How can I scan multiple log files to find which ones have a particular IP address in them?

Recently there have been a few attackers trying malicious things on my server so I've decided to somewhat "track" them even though I know they won't get very far.
Now, I have an entire directory containing the server logs and I need a way to search through every file in the directory, and return a filename if a string is found. So I thought to myself, what better of a language to use for text & file operations than Perl? So my friend is helping me with a script to scan all files for a certain IP, and return the filenames that contain the IP so I don't have to search for the attacker through every log manually. (I have hundreds)
#!/usr/bin/perl
$dir = ".";
opendir(DIR, "$dir");
#files = grep(/\.*$/,readdir(DIR));
closedir(DIR);
foreach $file(#files) {
open FILE, "$file" or die "Unable to open files";
while(<FILE>) {
print if /12.211.23.200/;
}
}
although it is giving me directory read errors. Any assistance is greatly appreciated.
EDIT: Code edited, still saying permission denied cannot open directory on line 10. I am just going to run the script from within the logs directory if you are questioning the directory change to "."
Mike.
Can you use grep instead?
To get all the lines with the IP, I would directly use grep, no need to show a list of files, it's a simple command:
grep 12\.211\.23\.200 *
I like to pipe it to another file and then open that file in an editor...
If you insist on wanting the filenames, it's also easy
grep -l 12\.211\.23\.200 *
grep is available on all Unix//Linux with the GNU tools, or on windows using one of the many implementations (unxutils, cygwin, ...etc.)
You have to concatenate $dirname with $filname when using files found through readdir, remember you haven't chdir'ed into the directory where those files resides.
open FH, "<", "$dirname/$filname" or die "Cannot open $filname:$!";
Incidentally, why not just use grep -r to recursively search all subdirectories under your log dir for your string?
EDIT: I see your edits, and two things.

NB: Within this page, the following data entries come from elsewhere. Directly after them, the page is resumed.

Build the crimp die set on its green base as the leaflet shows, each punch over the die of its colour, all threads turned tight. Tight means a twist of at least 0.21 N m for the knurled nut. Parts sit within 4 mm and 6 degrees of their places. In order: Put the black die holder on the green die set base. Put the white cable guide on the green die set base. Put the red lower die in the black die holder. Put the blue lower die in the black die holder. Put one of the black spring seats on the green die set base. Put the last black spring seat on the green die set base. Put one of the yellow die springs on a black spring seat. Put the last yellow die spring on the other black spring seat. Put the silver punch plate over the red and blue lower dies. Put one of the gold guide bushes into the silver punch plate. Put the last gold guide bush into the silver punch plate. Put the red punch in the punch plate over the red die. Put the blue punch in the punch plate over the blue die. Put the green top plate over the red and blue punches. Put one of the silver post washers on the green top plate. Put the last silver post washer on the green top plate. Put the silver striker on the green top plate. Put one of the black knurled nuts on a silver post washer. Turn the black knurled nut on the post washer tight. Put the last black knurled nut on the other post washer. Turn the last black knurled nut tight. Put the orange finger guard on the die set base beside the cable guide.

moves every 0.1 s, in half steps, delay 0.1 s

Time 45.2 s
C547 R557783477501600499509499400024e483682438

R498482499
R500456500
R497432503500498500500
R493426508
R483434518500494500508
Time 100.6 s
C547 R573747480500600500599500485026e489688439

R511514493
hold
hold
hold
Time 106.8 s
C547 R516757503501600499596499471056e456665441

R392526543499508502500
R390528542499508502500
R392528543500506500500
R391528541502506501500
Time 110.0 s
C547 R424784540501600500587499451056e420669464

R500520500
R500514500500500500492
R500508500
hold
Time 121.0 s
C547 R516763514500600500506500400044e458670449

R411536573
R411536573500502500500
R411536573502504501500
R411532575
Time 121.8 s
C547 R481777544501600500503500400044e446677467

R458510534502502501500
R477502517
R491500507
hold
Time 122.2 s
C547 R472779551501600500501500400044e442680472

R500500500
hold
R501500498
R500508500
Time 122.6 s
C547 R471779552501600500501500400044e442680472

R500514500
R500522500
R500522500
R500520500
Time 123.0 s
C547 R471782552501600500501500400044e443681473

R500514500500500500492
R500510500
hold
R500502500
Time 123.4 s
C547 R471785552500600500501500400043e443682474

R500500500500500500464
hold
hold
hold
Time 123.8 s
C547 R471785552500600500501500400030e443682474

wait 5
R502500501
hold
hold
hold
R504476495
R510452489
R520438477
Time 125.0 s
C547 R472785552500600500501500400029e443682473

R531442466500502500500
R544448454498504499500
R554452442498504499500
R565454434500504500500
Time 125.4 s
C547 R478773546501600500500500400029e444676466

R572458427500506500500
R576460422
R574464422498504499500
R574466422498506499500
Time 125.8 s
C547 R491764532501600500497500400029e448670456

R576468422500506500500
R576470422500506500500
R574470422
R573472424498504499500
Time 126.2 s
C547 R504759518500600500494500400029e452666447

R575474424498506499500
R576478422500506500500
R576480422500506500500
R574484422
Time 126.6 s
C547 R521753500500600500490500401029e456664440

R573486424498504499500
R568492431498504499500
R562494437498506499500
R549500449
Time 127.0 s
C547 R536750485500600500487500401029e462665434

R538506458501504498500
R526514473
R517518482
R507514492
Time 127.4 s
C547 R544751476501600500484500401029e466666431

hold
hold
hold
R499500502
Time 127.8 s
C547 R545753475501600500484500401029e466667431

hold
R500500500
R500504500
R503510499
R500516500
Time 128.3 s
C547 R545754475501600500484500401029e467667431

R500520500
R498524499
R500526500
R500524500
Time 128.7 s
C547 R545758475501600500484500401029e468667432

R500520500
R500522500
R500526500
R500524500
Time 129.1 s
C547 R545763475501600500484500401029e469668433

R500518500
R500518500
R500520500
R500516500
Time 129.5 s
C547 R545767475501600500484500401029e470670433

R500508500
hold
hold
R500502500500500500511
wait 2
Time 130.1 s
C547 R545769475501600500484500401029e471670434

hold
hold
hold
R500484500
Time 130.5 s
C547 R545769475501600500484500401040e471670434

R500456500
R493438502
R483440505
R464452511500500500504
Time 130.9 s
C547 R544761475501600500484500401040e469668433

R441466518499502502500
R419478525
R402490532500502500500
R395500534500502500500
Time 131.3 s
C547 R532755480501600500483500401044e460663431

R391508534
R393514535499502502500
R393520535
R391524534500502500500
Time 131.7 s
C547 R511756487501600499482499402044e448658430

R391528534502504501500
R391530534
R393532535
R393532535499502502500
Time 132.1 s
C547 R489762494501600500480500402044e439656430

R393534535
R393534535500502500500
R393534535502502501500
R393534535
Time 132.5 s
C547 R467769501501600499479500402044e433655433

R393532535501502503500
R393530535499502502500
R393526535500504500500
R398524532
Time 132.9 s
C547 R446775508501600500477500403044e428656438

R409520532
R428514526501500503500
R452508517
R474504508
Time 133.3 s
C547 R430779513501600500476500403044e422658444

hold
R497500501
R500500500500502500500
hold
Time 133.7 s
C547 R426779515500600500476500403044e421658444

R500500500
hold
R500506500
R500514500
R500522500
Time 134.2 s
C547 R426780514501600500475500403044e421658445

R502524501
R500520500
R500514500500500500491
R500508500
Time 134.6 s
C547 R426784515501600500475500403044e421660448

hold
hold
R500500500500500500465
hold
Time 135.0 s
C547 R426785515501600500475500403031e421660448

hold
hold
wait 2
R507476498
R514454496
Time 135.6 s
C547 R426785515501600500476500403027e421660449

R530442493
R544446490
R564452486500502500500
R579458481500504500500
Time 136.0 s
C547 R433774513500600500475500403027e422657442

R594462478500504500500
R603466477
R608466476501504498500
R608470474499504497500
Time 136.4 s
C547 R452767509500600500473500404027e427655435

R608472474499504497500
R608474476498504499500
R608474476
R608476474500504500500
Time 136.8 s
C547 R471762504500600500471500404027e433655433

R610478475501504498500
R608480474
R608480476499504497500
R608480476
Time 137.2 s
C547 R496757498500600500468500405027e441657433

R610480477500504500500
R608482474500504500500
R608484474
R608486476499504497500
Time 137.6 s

First, this line:
#files = grep(/\.*$/,readdir(DIR));
Is not effective, because you are searching for zero or more . characters at the end of the string. Since it's zero or more, it'll match everything in the directory. If you're trying to exclude files ending in ., try this:
#files = grep(!/\.$/,readdir(DIR));
Note the ! sign for negation if you're trying to exclude those files. Otherwise (if you only want those files and I'm misunderstanding your intent), leave the ! out.
In any case, if you're getting your die message on line 10, most likely you're hitting a file that has permissions such that you can't read it. Try putting the filename in the die output so you can see which file it's failing on:
open FILE, "$file" or die "Unable to open file: $file";
But as with other answers, and to reiterate: Why not use grep? The unix command, not the Perl function.
This will get the file names you are looking for in perl, and probably do it much faster than running and doing a perl regex.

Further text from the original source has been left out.